I’ve been in the ad business almost 50 years, starting as a messenger in an ad agency in the days when the U.K. had one commercial TV channel and no commercial radio stations. Despite myself I’ve absorbed lessons, and so from time to time I’m going to devote this column to attempting to summarize a few things I’ve learned.
This first of those columns focuses on agencies. Later subjects will include people management, research and media vendors. Let's begin.
- While it’s clearly silly to say that one channel or a thousand makes no difference, it is true that basic media principles still apply, regardless of how many outlets exist.
- We were always rubbish at understanding how media forms work in combination; let alone what happens when you add channels like PR or events to the mix. We still are.
- Ad campaigns work best when media and creative work together. Forget digital re-targeting, tracking, micro-precision-targeting, questionable data claims. Nothing beats a great idea, placed in the most appropriate position.
- Separating media from creative was a bad idea. That said it happened and there’s no point whining on about "the good old days" (especially as they weren’t universally wonderful). What needs to happen is to recreate the working partnership that existed between the best creatives and the best comms planners.
- The network agencies talk of integration, whereas what they actually mean is "give me all of it; even if I don’t know what to do with it." True integration means finding a way for the best talent to work together whatever the organizational structure in which that talent sits.

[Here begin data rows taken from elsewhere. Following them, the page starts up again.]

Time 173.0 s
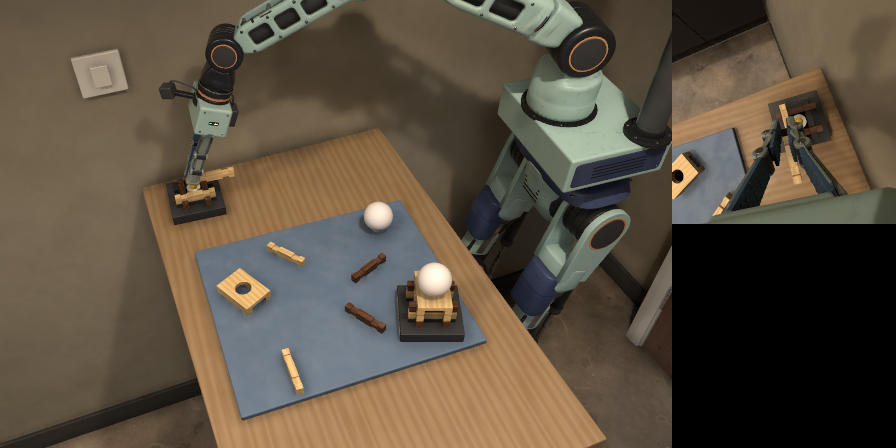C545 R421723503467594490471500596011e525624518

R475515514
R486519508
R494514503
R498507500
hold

- The giant media agencies had a choice. Build up relationships with creative talent or try to sell additional services to their clients around the media process. At one stage a media agency in London of my acquaintance had 11 separate internal profit centers. How can internal squabbling over who can charge extra for what help the client?

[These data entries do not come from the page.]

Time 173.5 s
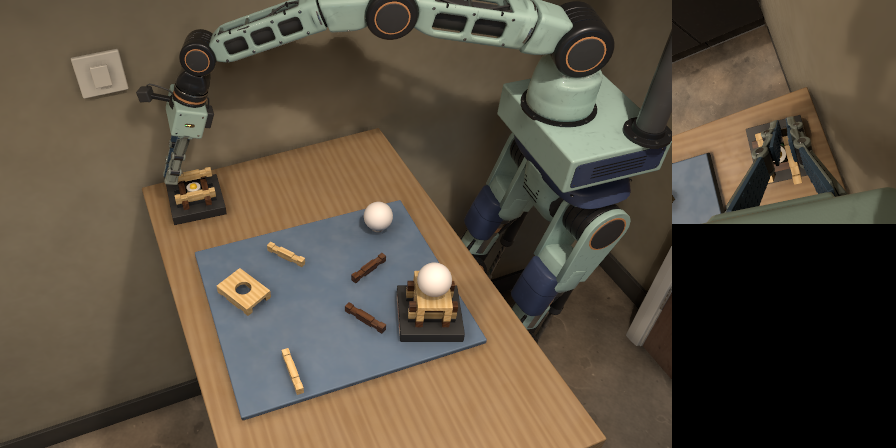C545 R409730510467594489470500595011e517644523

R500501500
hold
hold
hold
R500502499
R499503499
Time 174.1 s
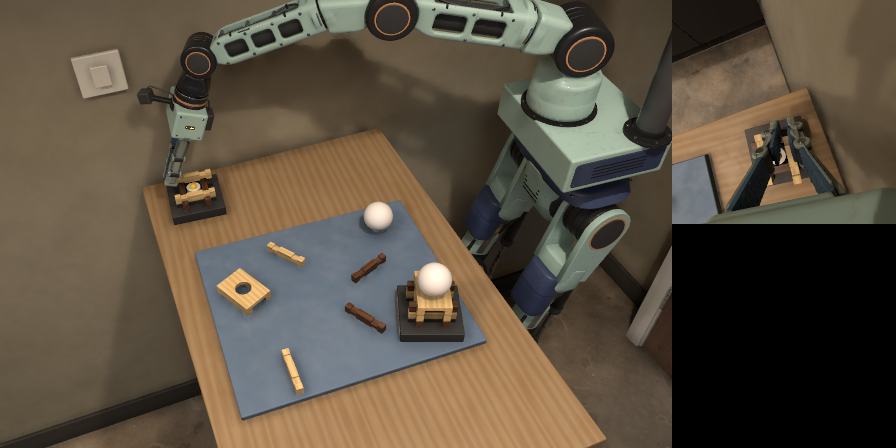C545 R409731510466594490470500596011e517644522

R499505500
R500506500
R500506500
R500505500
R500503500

- Agencies have flourished when they have been focused on doing their best for their clients. Back in the dark ages, ad agencies only built networks because their clients wanted them to open offices to match where the client had a need. Move away from serving client needs and you fail. It might take a while, but you’ll fail.
- Once you’ve failed (and a U.S. FBI enquiry would suggest that the media agency world has at the very least a major problem), you can rebuild in the image you should have been aiming for in the first place. There are signs this is starting to happen.
- Agencies (creative as well as media) are potentially great places to work. It used to be that the word "potentially" was unnecessary. Agencies were fun, relaxed, hard-working, hard-playing places full of creative thinking, interesting people across all disciplines. Some still are.
- But far too many aren’t! They’re more serious, more corporate, less fun and as a result less creative. You need the right atmosphere for creative thinking to flourish, and we are at risk of losing the ingredients that are essential for advertising to work.
- The business used to be about people; those in it and those we were trying to reach and influence. These days it’s more about data, algorithms and meaningless gross impression numbers. Which is sad, a major step backwards and needs to change.